More than 500 million bees have died in Brazil in the last three months.
In the state of Rio Grande do Sul, 400 million dead bees were found – with beekeepers in four states reporting the mass deaths.
Vice president of Brazil’s Rio Grande do Sul Beekeeping Association, Aldo Machado, said that his bee colony had been decimated a mere 48 hours after the insects first showed signs of illness.
The die-off has been pinned on a deadly concoction of pesticides, reported Bloomberg.
Most of the dead bees showed traces of Fipronil, an insecticide banned by the European Union and classified as a potential human carcinogen by the US Environmental Protection Agency.
Researchers have blamed the use of pesticides – chemical substances which are used to kill pests.

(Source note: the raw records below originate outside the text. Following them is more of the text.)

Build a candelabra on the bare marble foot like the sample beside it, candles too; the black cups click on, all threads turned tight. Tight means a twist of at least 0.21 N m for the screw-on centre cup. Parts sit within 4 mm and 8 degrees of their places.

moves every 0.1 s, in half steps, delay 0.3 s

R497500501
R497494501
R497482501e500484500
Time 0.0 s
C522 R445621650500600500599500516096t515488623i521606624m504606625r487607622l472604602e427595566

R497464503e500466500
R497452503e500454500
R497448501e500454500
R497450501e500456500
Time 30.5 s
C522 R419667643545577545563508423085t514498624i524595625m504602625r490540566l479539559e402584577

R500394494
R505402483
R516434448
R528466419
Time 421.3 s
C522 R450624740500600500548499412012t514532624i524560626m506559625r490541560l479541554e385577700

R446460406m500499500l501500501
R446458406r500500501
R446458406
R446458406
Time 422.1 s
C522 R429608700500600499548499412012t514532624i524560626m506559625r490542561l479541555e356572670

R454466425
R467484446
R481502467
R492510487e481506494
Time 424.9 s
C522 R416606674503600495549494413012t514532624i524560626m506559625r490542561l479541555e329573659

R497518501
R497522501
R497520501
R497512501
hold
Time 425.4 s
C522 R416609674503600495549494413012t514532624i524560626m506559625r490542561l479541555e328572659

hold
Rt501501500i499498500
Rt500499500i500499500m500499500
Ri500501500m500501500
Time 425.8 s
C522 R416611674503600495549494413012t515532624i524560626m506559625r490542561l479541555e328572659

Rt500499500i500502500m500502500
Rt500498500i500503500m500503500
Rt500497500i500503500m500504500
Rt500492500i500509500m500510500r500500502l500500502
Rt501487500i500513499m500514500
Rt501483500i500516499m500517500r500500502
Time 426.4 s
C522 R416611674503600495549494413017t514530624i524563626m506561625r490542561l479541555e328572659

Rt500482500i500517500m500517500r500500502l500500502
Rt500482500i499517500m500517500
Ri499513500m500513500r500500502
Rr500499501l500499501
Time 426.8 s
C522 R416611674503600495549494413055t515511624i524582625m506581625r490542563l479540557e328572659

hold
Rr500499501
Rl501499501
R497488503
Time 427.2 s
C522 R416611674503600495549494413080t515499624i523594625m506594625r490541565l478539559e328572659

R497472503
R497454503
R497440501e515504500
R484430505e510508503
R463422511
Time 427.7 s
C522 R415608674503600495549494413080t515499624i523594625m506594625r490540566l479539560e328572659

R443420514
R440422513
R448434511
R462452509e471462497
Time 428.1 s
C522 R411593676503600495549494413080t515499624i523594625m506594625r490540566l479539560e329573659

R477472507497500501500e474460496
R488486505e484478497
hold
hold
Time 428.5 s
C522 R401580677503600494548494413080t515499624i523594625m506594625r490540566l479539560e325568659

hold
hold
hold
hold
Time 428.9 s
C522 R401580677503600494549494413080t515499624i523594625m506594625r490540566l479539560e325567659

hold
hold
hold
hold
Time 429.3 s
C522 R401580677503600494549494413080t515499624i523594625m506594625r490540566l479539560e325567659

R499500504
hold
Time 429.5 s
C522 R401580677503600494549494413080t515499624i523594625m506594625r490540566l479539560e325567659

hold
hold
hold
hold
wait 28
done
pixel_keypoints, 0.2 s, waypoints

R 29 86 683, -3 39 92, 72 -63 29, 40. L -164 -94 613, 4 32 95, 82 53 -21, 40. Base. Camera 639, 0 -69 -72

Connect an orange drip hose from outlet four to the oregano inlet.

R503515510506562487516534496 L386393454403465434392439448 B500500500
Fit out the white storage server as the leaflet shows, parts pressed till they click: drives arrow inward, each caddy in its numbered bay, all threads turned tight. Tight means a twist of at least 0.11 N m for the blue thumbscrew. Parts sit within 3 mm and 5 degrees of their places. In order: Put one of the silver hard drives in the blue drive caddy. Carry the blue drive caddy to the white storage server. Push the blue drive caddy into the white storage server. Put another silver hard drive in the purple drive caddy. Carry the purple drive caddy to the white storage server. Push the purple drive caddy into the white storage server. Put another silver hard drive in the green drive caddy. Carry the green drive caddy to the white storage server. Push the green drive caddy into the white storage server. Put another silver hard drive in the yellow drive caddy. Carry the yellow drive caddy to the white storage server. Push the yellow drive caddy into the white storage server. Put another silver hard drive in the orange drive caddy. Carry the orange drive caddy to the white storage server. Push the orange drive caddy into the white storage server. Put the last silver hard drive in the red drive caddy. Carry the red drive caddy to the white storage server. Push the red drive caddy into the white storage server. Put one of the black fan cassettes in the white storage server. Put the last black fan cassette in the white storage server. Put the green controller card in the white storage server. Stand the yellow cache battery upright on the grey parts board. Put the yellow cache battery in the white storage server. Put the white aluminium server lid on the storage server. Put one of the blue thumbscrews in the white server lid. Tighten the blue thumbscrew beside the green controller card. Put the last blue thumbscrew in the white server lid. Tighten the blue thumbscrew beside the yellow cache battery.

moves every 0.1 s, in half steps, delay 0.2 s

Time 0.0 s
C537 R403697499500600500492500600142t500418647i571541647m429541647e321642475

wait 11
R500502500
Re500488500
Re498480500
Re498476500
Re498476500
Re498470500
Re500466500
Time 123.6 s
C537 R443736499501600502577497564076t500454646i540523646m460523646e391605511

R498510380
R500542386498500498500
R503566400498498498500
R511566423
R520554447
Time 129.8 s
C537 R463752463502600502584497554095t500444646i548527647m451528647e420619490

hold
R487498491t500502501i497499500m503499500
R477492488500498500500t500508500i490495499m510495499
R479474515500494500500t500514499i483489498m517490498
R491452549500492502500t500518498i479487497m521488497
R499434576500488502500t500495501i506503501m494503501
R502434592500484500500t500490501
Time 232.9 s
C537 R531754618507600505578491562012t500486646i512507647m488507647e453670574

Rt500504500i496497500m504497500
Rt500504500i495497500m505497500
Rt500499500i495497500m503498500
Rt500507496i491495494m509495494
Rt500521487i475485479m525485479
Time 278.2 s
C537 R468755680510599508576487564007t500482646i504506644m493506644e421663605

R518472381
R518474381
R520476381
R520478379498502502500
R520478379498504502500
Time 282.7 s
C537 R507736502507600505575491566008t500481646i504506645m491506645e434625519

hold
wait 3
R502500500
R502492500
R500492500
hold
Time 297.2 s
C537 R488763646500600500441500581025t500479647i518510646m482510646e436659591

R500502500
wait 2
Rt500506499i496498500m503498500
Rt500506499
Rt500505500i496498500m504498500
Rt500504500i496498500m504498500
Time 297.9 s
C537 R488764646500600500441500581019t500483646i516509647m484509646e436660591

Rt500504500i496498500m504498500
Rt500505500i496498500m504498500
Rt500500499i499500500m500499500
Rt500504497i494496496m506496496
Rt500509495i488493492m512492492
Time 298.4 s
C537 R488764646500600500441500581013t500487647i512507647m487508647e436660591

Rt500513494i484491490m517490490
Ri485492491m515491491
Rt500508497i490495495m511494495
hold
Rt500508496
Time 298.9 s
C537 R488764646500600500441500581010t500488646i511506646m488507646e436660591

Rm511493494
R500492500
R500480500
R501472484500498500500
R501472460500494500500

Bees have a really important role in the food chain – with around one-third of the food we eat relying on pollination mainly by bees.
These include fruits and vegetables such as avocados, broccoli and cherries.
What’s happened to the Brazilian bees?
The main cause of death for these bees has been the use of pesticides containing products that are banned in Europe, such as neonicotinoids and fipronil.
The EU imposed an almost total ban on neonicotinoids last April because of the serious harm it could cause to bees.
But in the same year Brazil lifted restrictions on pesticides – despite opposition from environmentalists who called it the “poison package”.
The use of pesticides in Brazil has increased, according to Greenpeace, with 193 products containing chemicals banned in the EU being registered in Brazil in the last three years.
The country uses pesticides because its economy is so reliant on agriculture.
The EU had imposed a total ban on neonicotinoids in April 2018, a group of insecticides particularly toxic to bees.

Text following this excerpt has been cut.